In our house, between the wife and myself, I am the only one that makes the bed. The wife doesn’t see any point in it, but I do it for two reasons:

  1. I don’t like seeing a messy bed.
  2. It gives me a feeling of accomplishment. If I get nothing else done during the day (which happens sometimes) at least I can say that I made the bed. This is important because it’s an optional activity, and I’ve disciplined myself to doing this optional thing.

It’s not like it’s hard to do, either. Some people will go all out and tuck in the sheets and blankets. I don’t do that, I just straighten out the blankets and pillows because there’s nothing to tuck in (we have a thicker set of blankets that don’t tuck).

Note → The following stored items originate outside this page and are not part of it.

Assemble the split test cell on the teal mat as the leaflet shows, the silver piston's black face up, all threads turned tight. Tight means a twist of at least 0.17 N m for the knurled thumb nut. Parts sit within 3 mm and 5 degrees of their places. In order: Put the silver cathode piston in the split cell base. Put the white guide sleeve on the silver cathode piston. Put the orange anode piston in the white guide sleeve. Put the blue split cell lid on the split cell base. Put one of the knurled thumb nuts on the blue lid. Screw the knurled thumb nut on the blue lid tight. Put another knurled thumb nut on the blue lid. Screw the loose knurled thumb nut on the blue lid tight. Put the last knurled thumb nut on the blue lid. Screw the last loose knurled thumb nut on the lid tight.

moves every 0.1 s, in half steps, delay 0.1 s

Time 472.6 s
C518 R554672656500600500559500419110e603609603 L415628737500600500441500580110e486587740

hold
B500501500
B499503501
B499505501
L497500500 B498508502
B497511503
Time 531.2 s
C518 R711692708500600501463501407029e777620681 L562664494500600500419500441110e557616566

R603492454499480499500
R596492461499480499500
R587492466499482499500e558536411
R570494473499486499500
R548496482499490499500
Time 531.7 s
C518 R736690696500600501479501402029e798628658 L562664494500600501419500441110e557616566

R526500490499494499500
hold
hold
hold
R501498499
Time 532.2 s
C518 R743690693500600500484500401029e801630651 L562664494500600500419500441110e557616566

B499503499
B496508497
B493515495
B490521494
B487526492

However, there’s one time when the wife will make the bed – when it’s not our bed to be made.

For example:

  • If we are ever in a hotel and room service cleans the room, the wife will make the bed.
  • Or, if we are ever staying over at someone’s house, the wife will make the bed.
  • Or, if someone is ever coming over to stay at our place, the wife will make the bed in the guest room.

That’s not to say that I wouldn’t make the bed up for the first two, it’s just that the wife goes all out to tidy things up for them. And the last one, I would similarly make the bed but the wife goes to a lot of work to ensure it is neat and tucked in.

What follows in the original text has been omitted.